A weaker US dollar has given large multinationals a timely boost to their bottom lines this earnings season, offsetting higher costs related to President Donald Trump’s tariffs. From April to June, brands with significant overseas sales reported better results or raised their outlook, with overseas profits translating into more dollars.
Levi Strauss, Netflix, Pepsi and 3M each cited exchange gains like a tailwind. The move helped ease planning constraints created by changing trade rules and rising import prices. Analysts said the currency move could keep earnings momentum intact if it persists.
How a weaker dollar helps
When the dollar falls, sales made in euros, yen and other currencies are converted into more U.S. dollars. This can increase revenues and profits for companies with a broad international reach. It can also make U.S. products more price competitive overseas, supporting volume.
For many multinationals, exchange rates can influence results as much as demand. A weak dollar can also blunt the impact of tariffs by widening foreign margins. This buffer emerged as businesses faced higher input costs and complex supply-side shifts under trade measures.
“Dollar weakness may be another source of upside that helps solidify the narrative of a very strong earnings season,” said Angelo Kourkafas, senior global investment strategist at Edward Jones.

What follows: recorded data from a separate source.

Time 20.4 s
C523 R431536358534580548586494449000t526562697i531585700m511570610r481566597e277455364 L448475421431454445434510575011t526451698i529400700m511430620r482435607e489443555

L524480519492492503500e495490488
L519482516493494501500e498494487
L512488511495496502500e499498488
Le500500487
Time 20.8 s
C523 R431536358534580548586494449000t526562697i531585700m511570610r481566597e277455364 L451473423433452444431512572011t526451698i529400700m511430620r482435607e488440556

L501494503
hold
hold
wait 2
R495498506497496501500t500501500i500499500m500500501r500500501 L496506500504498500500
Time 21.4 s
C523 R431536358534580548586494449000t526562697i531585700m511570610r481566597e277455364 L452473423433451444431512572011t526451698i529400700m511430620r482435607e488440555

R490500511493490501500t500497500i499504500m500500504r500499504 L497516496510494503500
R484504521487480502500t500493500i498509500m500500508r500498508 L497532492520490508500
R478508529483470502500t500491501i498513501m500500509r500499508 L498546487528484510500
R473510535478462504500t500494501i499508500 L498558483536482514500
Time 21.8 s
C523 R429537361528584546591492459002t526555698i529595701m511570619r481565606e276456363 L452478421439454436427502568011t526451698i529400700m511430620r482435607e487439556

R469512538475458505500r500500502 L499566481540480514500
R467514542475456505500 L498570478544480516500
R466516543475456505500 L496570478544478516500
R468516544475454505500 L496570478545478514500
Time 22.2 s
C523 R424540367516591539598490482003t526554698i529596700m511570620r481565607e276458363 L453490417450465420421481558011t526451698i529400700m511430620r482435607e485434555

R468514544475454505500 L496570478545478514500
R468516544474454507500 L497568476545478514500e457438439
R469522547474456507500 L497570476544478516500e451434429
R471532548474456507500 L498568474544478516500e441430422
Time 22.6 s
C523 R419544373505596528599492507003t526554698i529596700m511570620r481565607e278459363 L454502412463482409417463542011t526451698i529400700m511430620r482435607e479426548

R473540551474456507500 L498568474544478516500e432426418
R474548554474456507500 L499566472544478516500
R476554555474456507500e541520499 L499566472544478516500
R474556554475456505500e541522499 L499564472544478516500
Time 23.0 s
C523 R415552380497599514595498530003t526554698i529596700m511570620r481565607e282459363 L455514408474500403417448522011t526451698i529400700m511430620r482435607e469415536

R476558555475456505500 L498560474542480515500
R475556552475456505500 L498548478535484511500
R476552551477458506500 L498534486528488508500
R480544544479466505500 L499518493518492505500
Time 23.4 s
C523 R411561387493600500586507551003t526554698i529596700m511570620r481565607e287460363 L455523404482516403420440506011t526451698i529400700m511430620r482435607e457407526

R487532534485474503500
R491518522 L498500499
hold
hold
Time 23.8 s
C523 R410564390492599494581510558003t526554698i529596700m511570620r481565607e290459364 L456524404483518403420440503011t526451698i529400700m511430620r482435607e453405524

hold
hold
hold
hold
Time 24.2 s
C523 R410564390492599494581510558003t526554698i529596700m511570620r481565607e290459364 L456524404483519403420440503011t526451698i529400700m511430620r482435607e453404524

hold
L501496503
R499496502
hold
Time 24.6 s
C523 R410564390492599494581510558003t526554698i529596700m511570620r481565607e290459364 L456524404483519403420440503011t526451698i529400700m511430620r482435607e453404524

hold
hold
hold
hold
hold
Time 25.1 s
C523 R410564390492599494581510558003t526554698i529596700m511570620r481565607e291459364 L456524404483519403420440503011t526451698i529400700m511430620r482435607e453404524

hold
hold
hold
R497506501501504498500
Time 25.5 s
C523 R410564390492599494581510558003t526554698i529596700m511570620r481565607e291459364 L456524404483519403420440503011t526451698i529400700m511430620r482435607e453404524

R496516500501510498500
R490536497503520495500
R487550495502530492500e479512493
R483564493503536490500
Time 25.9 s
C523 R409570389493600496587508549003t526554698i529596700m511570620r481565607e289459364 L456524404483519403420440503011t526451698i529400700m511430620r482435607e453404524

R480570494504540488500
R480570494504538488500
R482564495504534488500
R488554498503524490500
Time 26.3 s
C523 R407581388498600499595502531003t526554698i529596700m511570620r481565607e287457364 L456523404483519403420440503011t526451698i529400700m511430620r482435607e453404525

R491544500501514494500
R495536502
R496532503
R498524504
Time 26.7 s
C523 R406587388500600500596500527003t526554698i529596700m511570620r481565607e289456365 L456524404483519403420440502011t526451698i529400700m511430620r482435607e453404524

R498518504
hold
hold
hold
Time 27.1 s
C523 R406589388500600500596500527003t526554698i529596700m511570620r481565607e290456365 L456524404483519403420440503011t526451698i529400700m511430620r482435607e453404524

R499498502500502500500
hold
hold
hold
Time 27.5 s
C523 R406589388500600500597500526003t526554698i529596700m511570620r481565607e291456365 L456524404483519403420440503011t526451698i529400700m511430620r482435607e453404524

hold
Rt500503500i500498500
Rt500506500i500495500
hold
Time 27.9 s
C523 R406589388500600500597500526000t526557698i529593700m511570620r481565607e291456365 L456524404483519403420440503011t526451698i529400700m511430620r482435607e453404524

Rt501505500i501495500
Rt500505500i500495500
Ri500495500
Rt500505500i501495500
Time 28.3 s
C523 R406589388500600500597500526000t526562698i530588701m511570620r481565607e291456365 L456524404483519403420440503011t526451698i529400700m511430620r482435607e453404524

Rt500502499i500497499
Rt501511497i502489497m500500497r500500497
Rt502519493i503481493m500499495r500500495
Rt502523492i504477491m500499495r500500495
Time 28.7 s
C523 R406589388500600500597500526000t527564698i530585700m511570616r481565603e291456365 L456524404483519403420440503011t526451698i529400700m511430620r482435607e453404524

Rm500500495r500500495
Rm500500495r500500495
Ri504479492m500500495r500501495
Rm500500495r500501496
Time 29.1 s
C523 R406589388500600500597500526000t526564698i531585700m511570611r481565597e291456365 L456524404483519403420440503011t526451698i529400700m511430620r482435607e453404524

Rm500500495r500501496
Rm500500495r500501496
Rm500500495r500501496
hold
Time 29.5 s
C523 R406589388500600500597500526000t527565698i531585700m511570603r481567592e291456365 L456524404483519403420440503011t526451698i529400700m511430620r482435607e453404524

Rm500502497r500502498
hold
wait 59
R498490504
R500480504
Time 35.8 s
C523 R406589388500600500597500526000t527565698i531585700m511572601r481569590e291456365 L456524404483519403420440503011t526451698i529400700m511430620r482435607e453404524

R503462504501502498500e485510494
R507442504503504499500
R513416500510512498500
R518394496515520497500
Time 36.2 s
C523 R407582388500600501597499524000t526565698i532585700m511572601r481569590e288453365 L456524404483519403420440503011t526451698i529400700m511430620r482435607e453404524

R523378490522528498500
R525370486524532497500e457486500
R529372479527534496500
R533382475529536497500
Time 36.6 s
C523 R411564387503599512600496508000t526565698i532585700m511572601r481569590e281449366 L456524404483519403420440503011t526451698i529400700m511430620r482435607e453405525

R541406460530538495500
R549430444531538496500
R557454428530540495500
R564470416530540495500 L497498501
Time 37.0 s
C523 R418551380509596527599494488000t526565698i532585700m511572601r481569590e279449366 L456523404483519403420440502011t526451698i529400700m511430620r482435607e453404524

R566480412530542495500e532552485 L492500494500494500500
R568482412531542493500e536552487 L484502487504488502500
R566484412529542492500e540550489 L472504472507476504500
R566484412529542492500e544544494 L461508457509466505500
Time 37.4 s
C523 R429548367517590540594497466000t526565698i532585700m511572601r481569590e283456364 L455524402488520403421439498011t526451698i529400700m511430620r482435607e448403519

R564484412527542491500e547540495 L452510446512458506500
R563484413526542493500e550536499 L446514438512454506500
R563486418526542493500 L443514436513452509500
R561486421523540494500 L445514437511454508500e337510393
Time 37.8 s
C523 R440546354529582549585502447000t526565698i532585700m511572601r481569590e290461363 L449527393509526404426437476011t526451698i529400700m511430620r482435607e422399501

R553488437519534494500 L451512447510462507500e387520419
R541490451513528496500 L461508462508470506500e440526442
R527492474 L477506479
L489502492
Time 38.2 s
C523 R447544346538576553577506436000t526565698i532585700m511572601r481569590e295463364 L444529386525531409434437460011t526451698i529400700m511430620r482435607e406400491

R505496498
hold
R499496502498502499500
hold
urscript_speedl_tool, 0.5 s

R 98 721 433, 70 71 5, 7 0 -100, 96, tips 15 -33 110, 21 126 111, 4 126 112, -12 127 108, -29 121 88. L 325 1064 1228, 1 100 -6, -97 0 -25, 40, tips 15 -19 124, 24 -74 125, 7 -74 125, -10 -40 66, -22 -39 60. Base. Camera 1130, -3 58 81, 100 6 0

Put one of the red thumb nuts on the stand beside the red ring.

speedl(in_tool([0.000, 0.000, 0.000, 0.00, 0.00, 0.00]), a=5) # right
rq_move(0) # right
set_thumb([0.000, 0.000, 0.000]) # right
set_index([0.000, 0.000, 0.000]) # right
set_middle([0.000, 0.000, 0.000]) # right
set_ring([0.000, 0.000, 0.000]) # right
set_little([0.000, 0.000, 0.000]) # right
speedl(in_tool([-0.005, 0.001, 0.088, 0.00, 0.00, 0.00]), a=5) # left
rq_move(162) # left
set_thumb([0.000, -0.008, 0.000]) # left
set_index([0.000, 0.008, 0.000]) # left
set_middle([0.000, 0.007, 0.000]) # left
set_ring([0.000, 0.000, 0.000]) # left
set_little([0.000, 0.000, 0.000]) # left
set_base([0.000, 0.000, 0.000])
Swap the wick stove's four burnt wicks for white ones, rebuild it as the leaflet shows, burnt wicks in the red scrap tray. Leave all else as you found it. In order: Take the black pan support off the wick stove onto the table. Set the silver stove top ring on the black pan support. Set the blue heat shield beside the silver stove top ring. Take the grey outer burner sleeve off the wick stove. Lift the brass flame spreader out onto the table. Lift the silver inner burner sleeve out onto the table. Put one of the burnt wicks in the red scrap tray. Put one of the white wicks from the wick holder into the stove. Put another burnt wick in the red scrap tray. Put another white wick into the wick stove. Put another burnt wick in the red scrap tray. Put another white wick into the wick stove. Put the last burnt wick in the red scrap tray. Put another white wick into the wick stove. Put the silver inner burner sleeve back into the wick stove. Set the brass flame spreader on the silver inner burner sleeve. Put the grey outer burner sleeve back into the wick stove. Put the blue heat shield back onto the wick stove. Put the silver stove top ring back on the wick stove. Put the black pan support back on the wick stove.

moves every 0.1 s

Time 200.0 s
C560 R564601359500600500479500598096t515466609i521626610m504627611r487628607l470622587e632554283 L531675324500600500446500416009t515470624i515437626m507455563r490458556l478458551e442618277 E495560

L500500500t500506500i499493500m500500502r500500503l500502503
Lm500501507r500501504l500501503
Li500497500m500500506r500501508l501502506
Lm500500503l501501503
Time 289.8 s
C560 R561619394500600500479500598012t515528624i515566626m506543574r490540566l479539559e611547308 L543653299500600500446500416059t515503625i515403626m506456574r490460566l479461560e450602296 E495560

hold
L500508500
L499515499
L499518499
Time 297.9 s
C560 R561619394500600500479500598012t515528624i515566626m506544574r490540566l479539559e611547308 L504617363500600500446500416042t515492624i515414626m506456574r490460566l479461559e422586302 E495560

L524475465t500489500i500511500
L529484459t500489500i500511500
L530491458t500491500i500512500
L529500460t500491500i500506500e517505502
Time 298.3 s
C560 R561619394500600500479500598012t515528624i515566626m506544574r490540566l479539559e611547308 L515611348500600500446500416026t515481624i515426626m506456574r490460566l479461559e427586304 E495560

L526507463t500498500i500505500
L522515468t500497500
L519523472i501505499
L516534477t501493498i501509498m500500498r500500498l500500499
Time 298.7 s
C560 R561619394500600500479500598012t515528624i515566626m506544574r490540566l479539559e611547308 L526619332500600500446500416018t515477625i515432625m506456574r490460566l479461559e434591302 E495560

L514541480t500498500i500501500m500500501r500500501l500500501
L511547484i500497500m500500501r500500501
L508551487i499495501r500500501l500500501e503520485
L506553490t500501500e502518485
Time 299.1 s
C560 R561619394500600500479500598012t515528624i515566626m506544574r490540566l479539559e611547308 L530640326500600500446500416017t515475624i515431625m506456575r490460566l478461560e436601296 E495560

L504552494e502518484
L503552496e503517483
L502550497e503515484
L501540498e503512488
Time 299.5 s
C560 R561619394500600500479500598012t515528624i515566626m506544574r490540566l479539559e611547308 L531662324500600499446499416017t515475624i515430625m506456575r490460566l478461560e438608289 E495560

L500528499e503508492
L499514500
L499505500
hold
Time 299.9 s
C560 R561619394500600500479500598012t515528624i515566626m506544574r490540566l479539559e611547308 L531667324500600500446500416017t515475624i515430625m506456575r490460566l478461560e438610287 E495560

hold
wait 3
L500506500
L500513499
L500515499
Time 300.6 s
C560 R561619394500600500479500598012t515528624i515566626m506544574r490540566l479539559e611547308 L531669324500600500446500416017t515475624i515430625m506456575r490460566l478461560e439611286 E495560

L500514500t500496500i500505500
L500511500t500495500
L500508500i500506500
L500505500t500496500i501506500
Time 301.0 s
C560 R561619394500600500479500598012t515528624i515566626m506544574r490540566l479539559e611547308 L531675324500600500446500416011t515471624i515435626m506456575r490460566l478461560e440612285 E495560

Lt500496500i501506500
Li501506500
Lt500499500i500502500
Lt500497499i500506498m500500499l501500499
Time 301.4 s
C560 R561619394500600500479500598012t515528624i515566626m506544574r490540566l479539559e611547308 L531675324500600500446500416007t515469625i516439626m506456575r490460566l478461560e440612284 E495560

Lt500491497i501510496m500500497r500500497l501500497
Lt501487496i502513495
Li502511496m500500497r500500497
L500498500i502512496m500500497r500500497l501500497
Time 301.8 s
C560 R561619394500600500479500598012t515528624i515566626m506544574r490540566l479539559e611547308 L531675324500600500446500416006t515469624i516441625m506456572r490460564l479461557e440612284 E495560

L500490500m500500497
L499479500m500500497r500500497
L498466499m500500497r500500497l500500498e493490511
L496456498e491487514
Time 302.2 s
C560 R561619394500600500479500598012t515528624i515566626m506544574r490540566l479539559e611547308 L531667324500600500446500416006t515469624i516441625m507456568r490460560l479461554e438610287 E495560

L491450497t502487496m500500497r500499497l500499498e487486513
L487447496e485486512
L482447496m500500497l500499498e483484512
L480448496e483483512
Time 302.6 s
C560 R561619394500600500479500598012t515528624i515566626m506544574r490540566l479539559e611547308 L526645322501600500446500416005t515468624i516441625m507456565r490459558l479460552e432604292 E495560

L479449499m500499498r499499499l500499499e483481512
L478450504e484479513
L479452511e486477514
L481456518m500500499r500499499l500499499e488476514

Customs tariffs are still biting
Tariffs have increased the costs of imported materials and finished products. This has forced companies to rethink their budgets and pricing. Many passed on some costs to customers. Others have cut spending or reorganized their supply chains to limit the damage.
Currency fluctuations don’t help everyone. Import-heavy companies that sell primarily to the United States benefit less from a weaker dollar and could still face margin pressures. If the dollar rebounds, the recent surge could fade.
Company Highlights
- Levi Strauss reported stronger second-quarter results, with foreign sales translating into higher dollar revenues.
- Netflix said international growth contributed to its profits, thanks to favorable exchange rates.
- Pepsi raised its annual forecast, citing healthier overseas conversion in addition to stable demand.
- 3M highlighted a currency tailwind that supported its forecast despite rising input costs.
These companies span clothing, streaming, beverages and industrial products. Their common thread is broad global exposure. The currency helped smooth out uneven demand trends and cushion tariff costs during the quarter.
Impact and risks on the industry
Consumer brands often benefit the most from a weak dollar, given their strong presence abroad. Technology and entertainment companies with a global subscriber base may also see rapid gains. Industrial groups could see mixed effects, as rising raw material costs and tariffs pull in the other direction.
Risks remain. Currency trends can reverse quickly. Central bank movements, inflation trajectories and growth data could change the direction of the dollar. A stronger dollar would reduce recent gains. Protracted trade disputes could also put pressure on supply chains and capital spending.
What analysts are looking at
Wall Street will track three variables in the coming months. First, the question of whether the dollar will remain weak until the end of the year. Second, how much of the tariff burden can businesses offset through pricing and efficiency? Third, is global demand resilient enough to support volume growth?
Management teams are signaling caution. Many are maintaining cost control while taking advantage of rising exchange rates to protect their margins. Some hedge their exposure further to lock in current rates. Others are revising their contracts to share tariff costs with suppliers or customers.
For now, the weak dollar has given multinationals room to maneuver. This helped turn a difficult quarter into a more stable quarter for several household names. The next test will be whether monetary support persists as trade policies evolve. Investors should watch forecasts for signs of lasting benefits and how companies plan to manage costs if the dollar strengthens again.